Lee Andy H, Wang Kui, Scott Jane A, Yau Kelvin K W, McLachlan Geoffrey J
Department of Epidemiology and Biostatistics, School of Public Health, Curtin University of Technology, Perth, WA, Australia.
Stat Methods Med Res. 2006 Feb;15(1):47-61. doi: 10.1191/0962280206sm429oa.

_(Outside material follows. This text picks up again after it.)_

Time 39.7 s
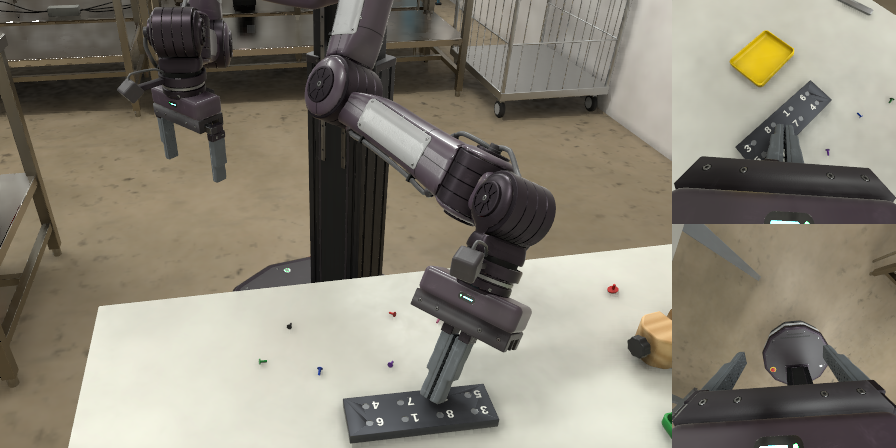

Count data with excess zeros relative to a Poisson distribution are common in many biomedical applications. A popular approach to the analysis of such data is to use a zero-inflated Poisson (ZIP) regression model. Often, because of the hierarchical study design or the data collection procedure, zero-inflation and lack of independence may occur simultaneously, which render the standard ZIP model inadequate. To account for the preponderance of zero counts and the inherent correlation of observations, a class of multi-level ZIP regression model with random effects is presented. Model fitting is facilitated using an expectation-maximization algorithm, whereas variance components are estimated via residual maximum likelihood estimating equations. A score test for zero-inflation is also presented. The multi-level ZIP model is then generalized to cope with a more complex correlation structure. Application to the analysis of correlated count data from a longitudinal infant feeding study illustrates the usefulness of the approach.
相对于泊松分布而言,具有过多零值的计数数据在许多生物医学应用中很常见。分析此类数据的一种常用方法是使用零膨胀泊松(ZIP)回归模型。通常,由于分层研究设计或数据收集程序,零膨胀和缺乏独立性可能同时出现,这使得标准的ZIP模型不够充分。为了考虑零计数的优势和观测值的内在相关性,提出了一类具有随机效应的多级ZIP回归模型。使用期望最大化算法有助于模型拟合,而方差分量则通过残差最大似然估计方程进行估计。还提出了零膨胀的得分检验。然后将多级ZIP模型进行推广,以应对更复杂的相关结构。将该方法应用于纵向婴儿喂养研究的相关计数数据分析,说明了该方法的实用性。